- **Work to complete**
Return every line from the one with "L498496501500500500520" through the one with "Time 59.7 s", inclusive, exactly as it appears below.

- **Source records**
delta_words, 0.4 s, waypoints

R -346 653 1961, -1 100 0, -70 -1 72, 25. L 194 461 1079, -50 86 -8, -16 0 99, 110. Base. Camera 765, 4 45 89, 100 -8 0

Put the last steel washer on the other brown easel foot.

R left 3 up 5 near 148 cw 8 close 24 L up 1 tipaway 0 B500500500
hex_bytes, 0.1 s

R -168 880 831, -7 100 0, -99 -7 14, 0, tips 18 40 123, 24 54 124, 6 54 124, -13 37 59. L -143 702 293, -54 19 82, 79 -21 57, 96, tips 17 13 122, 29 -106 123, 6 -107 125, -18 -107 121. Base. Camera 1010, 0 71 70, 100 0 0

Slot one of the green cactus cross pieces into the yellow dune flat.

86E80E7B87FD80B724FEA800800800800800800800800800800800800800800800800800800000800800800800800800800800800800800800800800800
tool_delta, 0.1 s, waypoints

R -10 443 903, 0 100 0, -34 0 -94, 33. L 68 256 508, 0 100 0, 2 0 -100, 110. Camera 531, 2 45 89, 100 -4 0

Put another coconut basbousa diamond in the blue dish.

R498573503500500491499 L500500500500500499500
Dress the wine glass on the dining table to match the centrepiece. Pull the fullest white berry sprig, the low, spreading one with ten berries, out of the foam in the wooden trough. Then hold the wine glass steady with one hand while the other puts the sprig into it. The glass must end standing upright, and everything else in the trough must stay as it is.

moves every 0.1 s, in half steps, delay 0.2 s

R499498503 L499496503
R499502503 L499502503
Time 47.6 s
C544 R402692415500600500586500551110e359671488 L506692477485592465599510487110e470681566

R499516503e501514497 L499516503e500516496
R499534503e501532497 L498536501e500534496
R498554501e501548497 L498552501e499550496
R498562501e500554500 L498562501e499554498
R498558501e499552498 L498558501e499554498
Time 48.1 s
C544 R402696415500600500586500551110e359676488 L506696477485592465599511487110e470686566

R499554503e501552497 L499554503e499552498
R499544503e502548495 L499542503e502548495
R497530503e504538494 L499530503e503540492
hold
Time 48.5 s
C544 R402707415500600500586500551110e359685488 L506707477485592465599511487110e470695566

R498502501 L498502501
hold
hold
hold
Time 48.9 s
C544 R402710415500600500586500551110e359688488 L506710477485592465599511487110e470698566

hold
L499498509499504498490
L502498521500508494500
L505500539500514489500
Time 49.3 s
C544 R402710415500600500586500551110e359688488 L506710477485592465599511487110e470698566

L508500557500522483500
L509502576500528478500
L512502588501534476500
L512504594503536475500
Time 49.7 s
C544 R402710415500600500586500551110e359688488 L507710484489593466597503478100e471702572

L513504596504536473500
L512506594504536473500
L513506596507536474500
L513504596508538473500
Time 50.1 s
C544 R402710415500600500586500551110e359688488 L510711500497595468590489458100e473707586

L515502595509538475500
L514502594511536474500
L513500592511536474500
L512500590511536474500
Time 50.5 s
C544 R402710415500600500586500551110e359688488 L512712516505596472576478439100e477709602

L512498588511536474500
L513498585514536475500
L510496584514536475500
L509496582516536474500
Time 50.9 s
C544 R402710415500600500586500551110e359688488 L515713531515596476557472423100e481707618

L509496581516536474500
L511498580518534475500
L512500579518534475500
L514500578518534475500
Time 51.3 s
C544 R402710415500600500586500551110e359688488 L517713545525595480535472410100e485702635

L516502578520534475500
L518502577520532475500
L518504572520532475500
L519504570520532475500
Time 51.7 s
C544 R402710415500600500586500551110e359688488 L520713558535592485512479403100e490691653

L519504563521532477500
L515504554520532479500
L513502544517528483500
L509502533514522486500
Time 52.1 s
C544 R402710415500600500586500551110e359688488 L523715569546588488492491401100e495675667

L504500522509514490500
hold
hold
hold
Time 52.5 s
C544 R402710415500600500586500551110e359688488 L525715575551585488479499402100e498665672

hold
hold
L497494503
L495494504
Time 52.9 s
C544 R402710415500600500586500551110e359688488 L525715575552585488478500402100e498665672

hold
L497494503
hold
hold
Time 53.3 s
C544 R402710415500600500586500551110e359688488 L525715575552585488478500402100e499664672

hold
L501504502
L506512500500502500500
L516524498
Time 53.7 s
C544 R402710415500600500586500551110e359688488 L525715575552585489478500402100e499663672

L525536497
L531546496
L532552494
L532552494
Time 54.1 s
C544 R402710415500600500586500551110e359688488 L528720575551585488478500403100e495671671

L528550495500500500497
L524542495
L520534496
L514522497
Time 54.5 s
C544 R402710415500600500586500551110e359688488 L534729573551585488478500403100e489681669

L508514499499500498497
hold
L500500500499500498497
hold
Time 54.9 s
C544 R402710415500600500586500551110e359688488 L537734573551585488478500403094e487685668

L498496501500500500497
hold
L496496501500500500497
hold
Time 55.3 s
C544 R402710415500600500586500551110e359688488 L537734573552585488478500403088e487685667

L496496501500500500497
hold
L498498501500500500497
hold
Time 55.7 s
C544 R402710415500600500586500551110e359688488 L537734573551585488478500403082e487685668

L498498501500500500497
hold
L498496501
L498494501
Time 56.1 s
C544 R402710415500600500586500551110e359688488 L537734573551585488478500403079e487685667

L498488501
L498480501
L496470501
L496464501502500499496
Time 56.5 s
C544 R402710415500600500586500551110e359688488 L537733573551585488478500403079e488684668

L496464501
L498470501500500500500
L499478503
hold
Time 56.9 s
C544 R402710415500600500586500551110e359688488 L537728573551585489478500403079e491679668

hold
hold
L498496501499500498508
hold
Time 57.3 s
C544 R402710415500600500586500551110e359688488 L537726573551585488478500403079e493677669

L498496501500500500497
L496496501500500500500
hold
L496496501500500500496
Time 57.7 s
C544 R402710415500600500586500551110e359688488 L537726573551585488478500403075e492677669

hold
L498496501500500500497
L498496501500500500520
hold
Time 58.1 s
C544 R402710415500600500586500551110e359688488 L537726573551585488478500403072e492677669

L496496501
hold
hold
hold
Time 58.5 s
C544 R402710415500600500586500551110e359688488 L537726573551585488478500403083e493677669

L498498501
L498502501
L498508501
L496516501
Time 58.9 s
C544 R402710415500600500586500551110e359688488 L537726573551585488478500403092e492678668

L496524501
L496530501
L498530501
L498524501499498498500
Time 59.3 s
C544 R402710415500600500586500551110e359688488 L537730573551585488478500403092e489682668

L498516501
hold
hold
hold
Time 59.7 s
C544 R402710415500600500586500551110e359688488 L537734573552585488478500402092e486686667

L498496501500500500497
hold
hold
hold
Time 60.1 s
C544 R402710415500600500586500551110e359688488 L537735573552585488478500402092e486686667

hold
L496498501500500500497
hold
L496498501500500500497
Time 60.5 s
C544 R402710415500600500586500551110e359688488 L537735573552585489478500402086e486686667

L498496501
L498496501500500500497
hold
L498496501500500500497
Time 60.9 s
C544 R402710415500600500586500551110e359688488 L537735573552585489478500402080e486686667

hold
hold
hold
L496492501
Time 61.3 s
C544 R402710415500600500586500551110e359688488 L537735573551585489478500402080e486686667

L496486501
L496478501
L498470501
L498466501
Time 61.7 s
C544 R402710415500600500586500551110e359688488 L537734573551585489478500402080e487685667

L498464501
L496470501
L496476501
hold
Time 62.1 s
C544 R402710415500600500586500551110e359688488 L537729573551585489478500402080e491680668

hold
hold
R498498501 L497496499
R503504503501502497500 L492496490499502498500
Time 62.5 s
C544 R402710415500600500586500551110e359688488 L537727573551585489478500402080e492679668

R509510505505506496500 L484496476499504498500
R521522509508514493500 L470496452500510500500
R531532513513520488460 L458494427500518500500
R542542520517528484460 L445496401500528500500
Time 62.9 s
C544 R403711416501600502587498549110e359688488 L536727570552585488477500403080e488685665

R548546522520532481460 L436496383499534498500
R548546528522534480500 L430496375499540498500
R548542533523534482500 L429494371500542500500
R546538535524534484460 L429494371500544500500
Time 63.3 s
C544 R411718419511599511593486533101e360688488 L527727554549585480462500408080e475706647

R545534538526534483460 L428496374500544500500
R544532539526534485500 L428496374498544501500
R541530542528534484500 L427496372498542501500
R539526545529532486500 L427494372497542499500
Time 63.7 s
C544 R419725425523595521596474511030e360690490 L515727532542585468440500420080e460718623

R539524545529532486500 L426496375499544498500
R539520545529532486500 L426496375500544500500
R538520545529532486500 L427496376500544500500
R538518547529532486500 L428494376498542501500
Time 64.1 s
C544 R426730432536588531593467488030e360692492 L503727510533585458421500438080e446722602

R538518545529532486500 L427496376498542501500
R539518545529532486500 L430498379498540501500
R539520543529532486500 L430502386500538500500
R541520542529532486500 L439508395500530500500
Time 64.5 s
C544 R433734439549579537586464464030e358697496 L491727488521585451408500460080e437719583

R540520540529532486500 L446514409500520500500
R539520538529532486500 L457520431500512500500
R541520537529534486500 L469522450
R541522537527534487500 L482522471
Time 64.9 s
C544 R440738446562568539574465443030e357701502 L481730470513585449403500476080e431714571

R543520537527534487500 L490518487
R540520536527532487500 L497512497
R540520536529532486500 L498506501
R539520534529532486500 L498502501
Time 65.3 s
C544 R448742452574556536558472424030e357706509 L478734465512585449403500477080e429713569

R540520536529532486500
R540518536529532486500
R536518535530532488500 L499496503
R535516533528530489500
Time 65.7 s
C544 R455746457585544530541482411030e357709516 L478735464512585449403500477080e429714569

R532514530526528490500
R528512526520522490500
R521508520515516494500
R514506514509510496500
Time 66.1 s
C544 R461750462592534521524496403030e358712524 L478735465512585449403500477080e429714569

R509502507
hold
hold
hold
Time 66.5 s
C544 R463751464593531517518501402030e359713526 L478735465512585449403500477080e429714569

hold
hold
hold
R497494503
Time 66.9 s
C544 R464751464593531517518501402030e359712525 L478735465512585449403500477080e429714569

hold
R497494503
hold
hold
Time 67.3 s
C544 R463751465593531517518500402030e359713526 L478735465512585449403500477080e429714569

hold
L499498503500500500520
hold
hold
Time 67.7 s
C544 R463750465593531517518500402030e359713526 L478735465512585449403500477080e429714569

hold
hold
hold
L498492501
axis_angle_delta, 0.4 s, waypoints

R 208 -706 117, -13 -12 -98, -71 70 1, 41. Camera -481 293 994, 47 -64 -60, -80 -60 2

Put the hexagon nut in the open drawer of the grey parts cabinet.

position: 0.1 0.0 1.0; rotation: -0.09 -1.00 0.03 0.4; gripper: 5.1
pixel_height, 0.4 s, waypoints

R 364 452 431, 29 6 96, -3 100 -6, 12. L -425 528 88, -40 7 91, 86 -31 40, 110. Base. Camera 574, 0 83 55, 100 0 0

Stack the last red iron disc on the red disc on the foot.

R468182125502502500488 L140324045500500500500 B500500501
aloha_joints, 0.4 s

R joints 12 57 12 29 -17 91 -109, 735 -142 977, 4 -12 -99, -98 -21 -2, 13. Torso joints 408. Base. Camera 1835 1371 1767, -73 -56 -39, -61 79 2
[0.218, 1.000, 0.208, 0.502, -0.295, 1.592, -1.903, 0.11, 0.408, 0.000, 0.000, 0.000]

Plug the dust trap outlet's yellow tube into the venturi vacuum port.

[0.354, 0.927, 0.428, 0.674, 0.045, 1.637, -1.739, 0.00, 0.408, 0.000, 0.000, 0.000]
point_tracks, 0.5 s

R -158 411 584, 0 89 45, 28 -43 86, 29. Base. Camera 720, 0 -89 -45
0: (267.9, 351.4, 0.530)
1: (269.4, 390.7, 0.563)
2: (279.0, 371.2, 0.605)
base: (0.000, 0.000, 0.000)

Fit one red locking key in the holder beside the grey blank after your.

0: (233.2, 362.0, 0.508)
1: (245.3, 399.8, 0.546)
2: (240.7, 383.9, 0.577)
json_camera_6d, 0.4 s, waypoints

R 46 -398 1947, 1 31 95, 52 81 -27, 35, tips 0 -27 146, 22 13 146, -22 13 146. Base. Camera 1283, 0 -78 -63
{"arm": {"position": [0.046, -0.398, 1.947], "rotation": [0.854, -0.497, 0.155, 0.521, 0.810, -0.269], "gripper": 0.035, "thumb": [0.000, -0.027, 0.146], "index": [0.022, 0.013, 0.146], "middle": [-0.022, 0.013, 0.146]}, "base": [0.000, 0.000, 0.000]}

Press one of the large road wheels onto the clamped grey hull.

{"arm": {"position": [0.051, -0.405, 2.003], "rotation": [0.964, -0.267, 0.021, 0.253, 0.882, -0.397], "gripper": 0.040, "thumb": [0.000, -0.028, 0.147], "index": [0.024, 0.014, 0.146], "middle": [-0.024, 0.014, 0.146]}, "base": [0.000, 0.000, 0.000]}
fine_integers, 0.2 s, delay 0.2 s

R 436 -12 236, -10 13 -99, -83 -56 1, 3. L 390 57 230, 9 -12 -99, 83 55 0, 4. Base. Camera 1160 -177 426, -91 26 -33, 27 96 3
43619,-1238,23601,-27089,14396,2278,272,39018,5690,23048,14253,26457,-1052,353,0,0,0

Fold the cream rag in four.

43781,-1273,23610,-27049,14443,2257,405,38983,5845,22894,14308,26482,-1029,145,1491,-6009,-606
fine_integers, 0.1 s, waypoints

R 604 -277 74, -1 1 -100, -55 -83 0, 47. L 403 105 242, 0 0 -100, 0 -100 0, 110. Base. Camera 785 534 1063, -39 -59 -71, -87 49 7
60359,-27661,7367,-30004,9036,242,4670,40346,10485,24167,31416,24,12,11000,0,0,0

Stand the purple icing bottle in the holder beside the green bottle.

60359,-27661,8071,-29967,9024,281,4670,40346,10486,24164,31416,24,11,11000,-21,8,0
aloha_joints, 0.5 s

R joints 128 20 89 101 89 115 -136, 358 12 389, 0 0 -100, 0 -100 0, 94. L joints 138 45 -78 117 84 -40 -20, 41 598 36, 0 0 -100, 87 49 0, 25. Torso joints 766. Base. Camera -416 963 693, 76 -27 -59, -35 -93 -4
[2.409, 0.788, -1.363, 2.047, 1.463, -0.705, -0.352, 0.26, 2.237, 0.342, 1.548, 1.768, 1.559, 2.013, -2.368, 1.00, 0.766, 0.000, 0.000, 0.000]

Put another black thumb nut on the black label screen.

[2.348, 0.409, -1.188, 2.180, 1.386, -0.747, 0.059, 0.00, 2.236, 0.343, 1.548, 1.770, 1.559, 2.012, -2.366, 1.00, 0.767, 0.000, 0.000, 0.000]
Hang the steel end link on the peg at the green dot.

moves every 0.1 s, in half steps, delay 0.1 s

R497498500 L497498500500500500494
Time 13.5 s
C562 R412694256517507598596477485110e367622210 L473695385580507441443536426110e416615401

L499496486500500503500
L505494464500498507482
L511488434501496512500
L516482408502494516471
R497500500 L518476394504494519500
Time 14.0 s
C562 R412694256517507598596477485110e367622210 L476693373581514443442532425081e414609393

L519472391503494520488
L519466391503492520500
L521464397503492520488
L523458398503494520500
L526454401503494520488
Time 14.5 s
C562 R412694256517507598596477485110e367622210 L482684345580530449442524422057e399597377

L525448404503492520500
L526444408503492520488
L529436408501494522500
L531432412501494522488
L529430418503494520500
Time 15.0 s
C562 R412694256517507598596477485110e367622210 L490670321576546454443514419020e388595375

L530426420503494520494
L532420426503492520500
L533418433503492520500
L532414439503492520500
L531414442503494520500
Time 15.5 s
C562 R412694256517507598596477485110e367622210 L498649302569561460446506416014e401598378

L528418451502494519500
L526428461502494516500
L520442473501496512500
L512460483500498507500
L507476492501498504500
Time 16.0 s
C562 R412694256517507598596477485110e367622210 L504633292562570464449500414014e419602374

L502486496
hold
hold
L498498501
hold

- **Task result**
L498496501500500500520
hold
Time 58.1 s
C544 R402710415500600500586500551110e359688488 L537726573551585488478500403072e492677669

L496496501
hold
hold
hold
Time 58.5 s
C544 R402710415500600500586500551110e359688488 L537726573551585488478500403083e493677669

L498498501
L498502501
L498508501
L496516501
Time 58.9 s
C544 R402710415500600500586500551110e359688488 L537726573551585488478500403092e492678668

L496524501
L496530501
L498530501
L498524501499498498500
Time 59.3 s
C544 R402710415500600500586500551110e359688488 L537730573551585488478500403092e489682668

L498516501
hold
hold
hold
Time 59.7 s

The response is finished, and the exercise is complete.